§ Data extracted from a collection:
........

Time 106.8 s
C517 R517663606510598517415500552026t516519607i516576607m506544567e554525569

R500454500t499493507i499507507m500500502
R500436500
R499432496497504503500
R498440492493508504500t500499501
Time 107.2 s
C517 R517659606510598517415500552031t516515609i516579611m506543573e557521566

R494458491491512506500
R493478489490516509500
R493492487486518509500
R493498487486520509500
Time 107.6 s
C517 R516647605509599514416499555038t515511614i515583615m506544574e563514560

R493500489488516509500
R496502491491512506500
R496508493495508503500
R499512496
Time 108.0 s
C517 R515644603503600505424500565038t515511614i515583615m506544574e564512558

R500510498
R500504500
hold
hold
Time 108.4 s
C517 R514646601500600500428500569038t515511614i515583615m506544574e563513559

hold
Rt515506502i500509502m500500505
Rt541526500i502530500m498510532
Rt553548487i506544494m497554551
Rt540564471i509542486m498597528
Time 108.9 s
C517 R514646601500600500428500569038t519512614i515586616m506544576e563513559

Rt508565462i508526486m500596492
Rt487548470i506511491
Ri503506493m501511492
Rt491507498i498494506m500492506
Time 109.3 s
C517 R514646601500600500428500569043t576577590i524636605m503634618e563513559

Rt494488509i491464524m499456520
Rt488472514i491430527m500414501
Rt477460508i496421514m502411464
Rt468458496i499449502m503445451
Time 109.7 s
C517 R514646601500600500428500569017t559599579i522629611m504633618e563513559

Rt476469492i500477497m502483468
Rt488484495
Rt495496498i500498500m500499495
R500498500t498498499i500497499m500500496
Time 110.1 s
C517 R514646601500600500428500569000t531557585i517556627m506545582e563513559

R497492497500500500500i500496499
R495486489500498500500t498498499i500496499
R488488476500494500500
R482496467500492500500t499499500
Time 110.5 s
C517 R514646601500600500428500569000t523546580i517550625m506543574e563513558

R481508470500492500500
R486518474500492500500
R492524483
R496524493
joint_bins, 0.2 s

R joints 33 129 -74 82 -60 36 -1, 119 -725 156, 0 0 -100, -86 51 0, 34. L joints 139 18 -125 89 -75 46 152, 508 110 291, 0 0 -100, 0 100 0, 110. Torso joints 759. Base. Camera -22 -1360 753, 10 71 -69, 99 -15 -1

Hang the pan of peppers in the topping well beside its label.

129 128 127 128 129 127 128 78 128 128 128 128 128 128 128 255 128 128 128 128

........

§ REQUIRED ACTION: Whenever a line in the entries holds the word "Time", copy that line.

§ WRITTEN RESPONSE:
Time 106.8 s
Time 107.2 s
Time 107.6 s
Time 108.0 s
Time 108.4 s
Time 108.9 s
Time 109.3 s
Time 109.7 s
Time 110.1 s
Time 110.5 s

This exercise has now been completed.